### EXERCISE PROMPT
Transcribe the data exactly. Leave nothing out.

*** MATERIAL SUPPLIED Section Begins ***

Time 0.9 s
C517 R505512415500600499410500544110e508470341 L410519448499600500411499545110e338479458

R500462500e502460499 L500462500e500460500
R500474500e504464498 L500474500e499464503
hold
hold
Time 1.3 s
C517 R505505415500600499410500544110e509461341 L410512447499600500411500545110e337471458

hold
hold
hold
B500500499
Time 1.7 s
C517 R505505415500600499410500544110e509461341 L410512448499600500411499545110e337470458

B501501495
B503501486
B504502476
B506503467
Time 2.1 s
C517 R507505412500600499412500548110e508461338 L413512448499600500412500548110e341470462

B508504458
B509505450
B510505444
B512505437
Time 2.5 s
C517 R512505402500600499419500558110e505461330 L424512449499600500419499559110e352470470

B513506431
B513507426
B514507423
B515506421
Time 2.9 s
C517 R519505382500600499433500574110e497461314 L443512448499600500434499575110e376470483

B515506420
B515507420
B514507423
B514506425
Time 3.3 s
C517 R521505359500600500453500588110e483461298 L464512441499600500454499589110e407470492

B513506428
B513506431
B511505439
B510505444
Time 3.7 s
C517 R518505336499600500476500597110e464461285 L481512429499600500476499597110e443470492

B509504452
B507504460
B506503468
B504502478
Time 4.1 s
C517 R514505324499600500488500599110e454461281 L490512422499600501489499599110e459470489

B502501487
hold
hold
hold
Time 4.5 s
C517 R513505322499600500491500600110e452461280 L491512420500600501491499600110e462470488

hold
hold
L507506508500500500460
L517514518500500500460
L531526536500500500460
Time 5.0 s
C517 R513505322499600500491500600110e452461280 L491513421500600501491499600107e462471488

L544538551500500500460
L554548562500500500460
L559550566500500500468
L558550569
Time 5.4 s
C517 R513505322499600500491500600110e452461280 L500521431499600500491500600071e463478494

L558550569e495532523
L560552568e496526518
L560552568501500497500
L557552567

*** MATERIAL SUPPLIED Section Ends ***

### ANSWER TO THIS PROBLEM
Time 0.9 s
C517 R505512415500600499410500544110e508470341 L410519448499600500411499545110e338479458

R500462500e502460499 L500462500e500460500
R500474500e504464498 L500474500e499464503
hold
hold
Time 1.3 s
C517 R505505415500600499410500544110e509461341 L410512447499600500411500545110e337471458

hold
hold
hold
B500500499
Time 1.7 s
C517 R505505415500600499410500544110e509461341 L410512448499600500411499545110e337470458

B501501495
B503501486
B504502476
B506503467
Time 2.1 s
C517 R507505412500600499412500548110e508461338 L413512448499600500412500548110e341470462

B508504458
B509505450
B510505444
B512505437
Time 2.5 s
C517 R512505402500600499419500558110e505461330 L424512449499600500419499559110e352470470

B513506431
B513507426
B514507423
B515506421
Time 2.9 s
C517 R519505382500600499433500574110e497461314 L443512448499600500434499575110e376470483

B515506420
B515507420
B514507423
B514506425
Time 3.3 s
C517 R521505359500600500453500588110e483461298 L464512441499600500454499589110e407470492

B513506428
B513506431
B511505439
B510505444
Time 3.7 s
C517 R518505336499600500476500597110e464461285 L481512429499600500476499597110e443470492

B509504452
B507504460
B506503468
B504502478
Time 4.1 s
C517 R514505324499600500488500599110e454461281 L490512422499600501489499599110e459470489

B502501487
hold
hold
hold
Time 4.5 s
C517 R513505322499600500491500600110e452461280 L491512420500600501491499600110e462470488

hold
hold
L507506508500500500460
L517514518500500500460
L531526536500500500460
Time 5.0 s
C517 R513505322499600500491500600110e452461280 L491513421500600501491499600107e462471488

L544538551500500500460
L554548562500500500460
L559550566500500500468
L558550569
Time 5.4 s
C517 R513505322499600500491500600110e452461280 L500521431499600500491500600071e463478494

L558550569e495532523
L560552568e496526518
L560552568501500497500
L557552567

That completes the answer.